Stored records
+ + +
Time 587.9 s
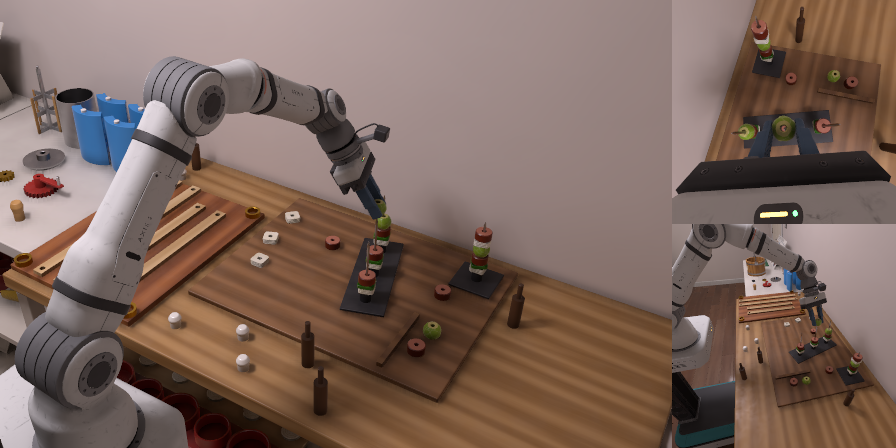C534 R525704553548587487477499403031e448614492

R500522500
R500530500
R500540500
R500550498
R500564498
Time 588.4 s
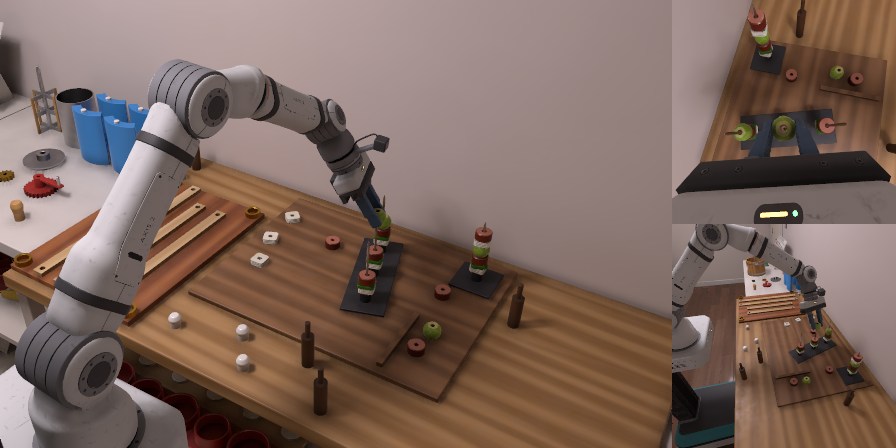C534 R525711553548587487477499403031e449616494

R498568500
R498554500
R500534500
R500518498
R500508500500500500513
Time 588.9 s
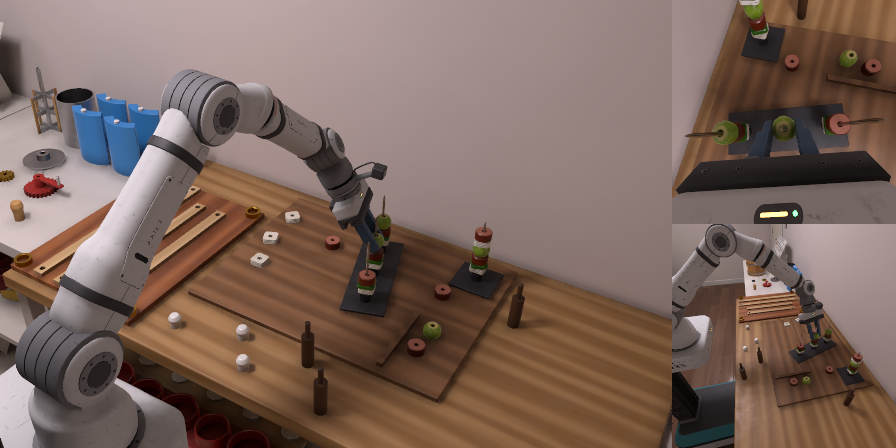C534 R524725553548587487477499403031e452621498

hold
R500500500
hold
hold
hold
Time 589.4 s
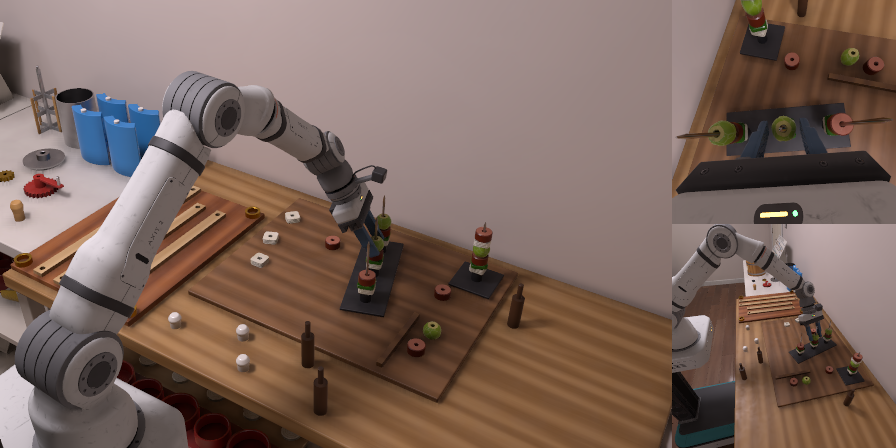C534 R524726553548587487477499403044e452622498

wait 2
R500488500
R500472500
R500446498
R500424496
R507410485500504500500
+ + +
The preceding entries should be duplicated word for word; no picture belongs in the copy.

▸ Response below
Time 587.9 s
C534 R525704553548587487477499403031e448614492

R500522500
R500530500
R500540500
R500550498
R500564498
Time 588.4 s
C534 R525711553548587487477499403031e449616494

R498568500
R498554500
R500534500
R500518498
R500508500500500500513
Time 588.9 s
C534 R524725553548587487477499403031e452621498

hold
R500500500
hold
hold
hold
Time 589.4 s
C534 R524726553548587487477499403044e452622498

wait 2
R500488500
R500472500
R500446498
R500424496
R507410485500504500500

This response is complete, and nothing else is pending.